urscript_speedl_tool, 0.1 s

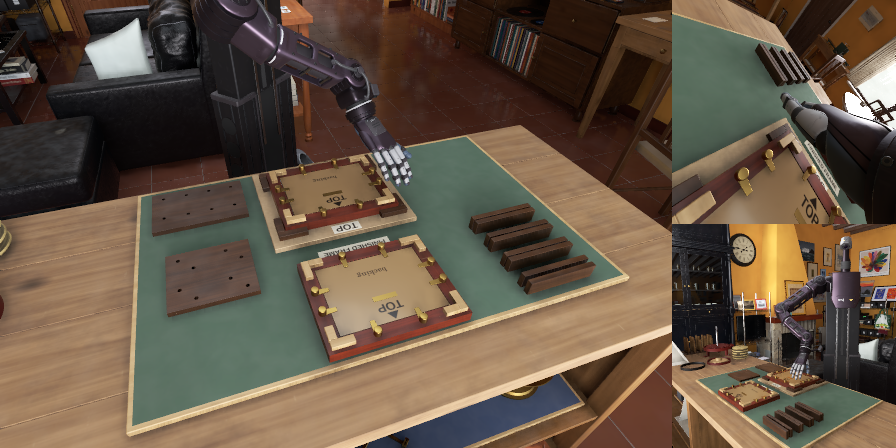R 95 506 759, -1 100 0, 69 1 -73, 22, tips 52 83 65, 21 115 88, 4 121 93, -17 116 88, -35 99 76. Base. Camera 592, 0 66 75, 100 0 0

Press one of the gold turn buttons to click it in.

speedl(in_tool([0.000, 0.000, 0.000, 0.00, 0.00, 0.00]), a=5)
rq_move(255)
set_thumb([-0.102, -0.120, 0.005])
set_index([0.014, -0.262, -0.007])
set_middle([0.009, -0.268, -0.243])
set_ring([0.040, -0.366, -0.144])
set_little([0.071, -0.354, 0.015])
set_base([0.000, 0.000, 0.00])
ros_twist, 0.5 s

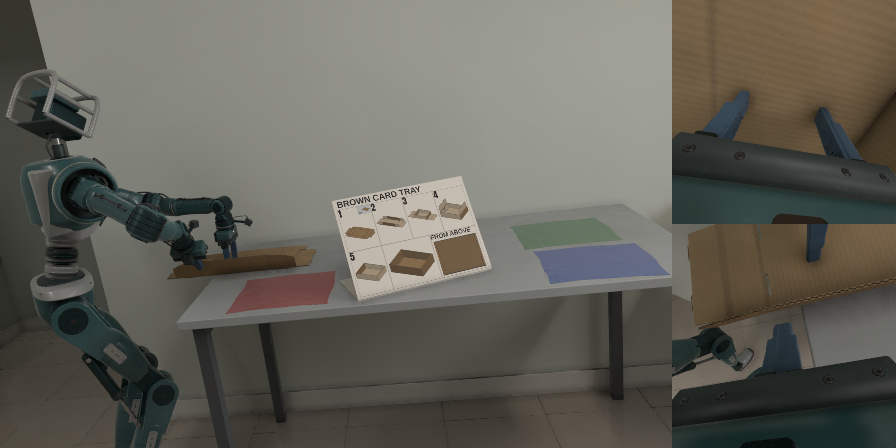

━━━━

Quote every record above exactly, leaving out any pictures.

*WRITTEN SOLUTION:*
urscript_speedl_tool, 0.1 s

R 95 506 759, -1 100 0, 69 1 -73, 22, tips 52 83 65, 21 115 88, 4 121 93, -17 116 88, -35 99 76. Base. Camera 592, 0 66 75, 100 0 0

Press one of the gold turn buttons to click it in.

speedl(in_tool([0.000, 0.000, 0.000, 0.00, 0.00, 0.00]), a=5)
rq_move(255)
set_thumb([-0.102, -0.120, 0.005])
set_index([0.014, -0.262, -0.007])
set_middle([0.009, -0.268, -0.243])
set_ring([0.040, -0.366, -0.144])
set_little([0.071, -0.354, 0.015])
set_base([0.000, 0.000, 0.00])
ros_twist, 0.5 s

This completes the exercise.